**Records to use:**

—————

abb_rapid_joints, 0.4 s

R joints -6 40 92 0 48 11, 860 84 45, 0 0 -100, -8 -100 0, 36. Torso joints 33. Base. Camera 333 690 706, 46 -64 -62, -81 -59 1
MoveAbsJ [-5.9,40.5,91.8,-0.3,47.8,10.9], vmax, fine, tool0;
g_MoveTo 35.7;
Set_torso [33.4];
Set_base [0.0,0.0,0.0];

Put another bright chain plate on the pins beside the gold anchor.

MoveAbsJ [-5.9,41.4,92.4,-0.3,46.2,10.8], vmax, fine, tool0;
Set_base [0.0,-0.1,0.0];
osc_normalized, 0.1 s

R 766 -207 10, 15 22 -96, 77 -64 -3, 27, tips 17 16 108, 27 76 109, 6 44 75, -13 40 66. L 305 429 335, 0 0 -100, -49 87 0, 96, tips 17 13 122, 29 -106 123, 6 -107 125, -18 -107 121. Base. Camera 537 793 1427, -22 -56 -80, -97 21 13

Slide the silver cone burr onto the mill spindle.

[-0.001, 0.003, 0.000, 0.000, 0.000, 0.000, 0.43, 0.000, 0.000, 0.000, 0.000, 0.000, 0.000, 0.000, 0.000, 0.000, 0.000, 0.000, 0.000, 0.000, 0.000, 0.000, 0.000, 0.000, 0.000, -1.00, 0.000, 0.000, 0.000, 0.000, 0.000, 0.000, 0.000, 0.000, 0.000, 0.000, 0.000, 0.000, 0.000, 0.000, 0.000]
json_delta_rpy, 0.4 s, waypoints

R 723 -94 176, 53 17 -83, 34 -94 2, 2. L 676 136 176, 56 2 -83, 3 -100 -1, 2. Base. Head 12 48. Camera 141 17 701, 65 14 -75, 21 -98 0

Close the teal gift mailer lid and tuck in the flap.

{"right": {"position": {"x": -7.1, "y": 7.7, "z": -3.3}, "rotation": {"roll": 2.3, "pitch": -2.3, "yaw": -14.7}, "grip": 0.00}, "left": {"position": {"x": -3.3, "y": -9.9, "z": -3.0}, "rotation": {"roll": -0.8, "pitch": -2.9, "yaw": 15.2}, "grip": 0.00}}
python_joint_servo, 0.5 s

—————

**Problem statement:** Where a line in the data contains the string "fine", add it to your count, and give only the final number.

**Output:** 2